Deadpool patted him reassuringly - on the arse, as it happened, but it was still generally reassuring. “It's cool, I mostly forgive you. Not many of us can fight editorial mandate - even I had to recruit fanfic writers off an anonymeme to get this far. Officially my new favourite word. A-non-knee-meeeeeme. Mememe. Hee.”
“Fight... what?”
Deadpool waved a hand. “Selective memories. Insufficient fact checking. Underspecified retcons. Creative reinterpretation. Or uncreative if you want my opinion. The whole works.” He looked up into Cable's face and seemed to take pity on him. “Tell you what, don't think about it too hard. Let's call it all repressed trauma after what happened with Providence, handwave the details and get moving before I forget how I did that awesome fourth wall thing that got me here.”
Cable stared at him blankly.
“Would it make you feel better if I called it a... uh, time-travelling remote-controlled bodyslide thing?” Wade suggested.
“You have a way out of here?”
“You have anything to stick around for? C'mon!”
Wade stepped back, pulling Cable along with him by the wrist, and for a couple of blissful seconds Cable actually followed him before one small, important bit of the new reality came crashing down on him.
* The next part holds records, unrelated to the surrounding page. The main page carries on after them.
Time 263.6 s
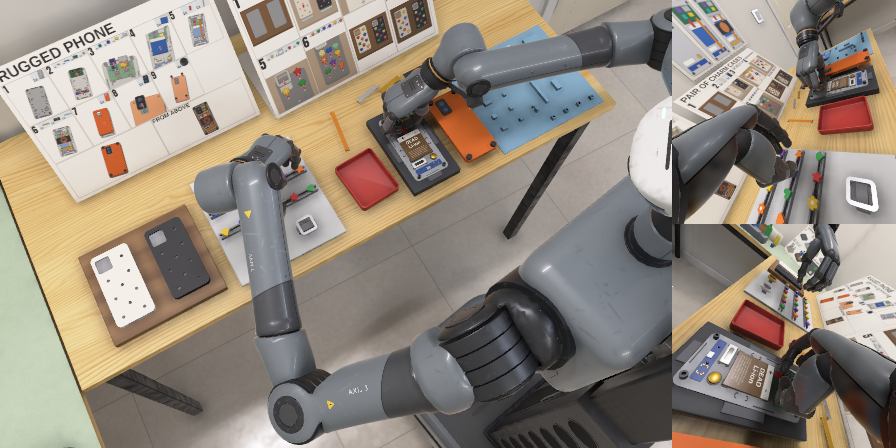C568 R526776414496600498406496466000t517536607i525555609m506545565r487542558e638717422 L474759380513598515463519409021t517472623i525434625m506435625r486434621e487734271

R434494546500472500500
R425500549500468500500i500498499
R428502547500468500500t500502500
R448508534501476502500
“Wade, wait,” Cable twisted his arm to grip Wade's and tugged back. “Hope.”
“Oh. Right.” Wade came guiltily to a stop. “Hope. No leaving without the rugrat. Any idea where you left her?” When Cable couldn't immediately give him an answer, he pulled out the comic from before and turned a few pages. “We're pretty far off script now, but according to this she should be right around...”
“Nathan? What happened?” said a voice - a small voice, belonging to a small head that was peering around a doorway. A wiry knot of tension that had been nesting under Cable's chest eased swiftly away.
“...here?” Wade finished. “Hey there, kid! Wait, do I have to pretend like I don't know you for continuity reasons? I can never keep track.”
Hope looked from Cable to Deadpool and back again. “Isn't he...?”
“It's alright, Hope,” Cable told her, “he's here to help.” It almost came out, here to stay. Either would have fitted.
“Was he the one who made all those monsters disappear?” Hope guessed, catching on quickly.
“You betcha! Be good, and maybe I'll teach you how someday!”
“Wade,” Cable warned.
“What, I get to spoil her at least a little bit, don't I? I've got all those birthdays to make up for!”
“We'll discuss it later,” Cable said firmly.
“Later,” Wade agreed, and crouched down so he could talk to Hope face to face. “So kid, you ready to go home?”
“Home?” Hope asked, puzzled.
“You'll know it when you see it, promise,” said Wade, patting her on the head. He turned back to Cable. “How 'bout you? Splattered the aliens, rescued the little girl, kissed the hot guy, did I miss anything?”
You really did know it when you saw it, Cable thought. And you often didn't realise you'd how much you'd been missing it until it was staring you in the face.
“You and I,” he warned, “are still going to have a long conversation about exactly it was you thought you were doing here-”
“As long as it involves the word thank you somewhere. Do you know how screwed Hope's gonna be if she has to learn her manners from me?”
“-after we get back.” Cable finished. “I'm ready. Take us home.”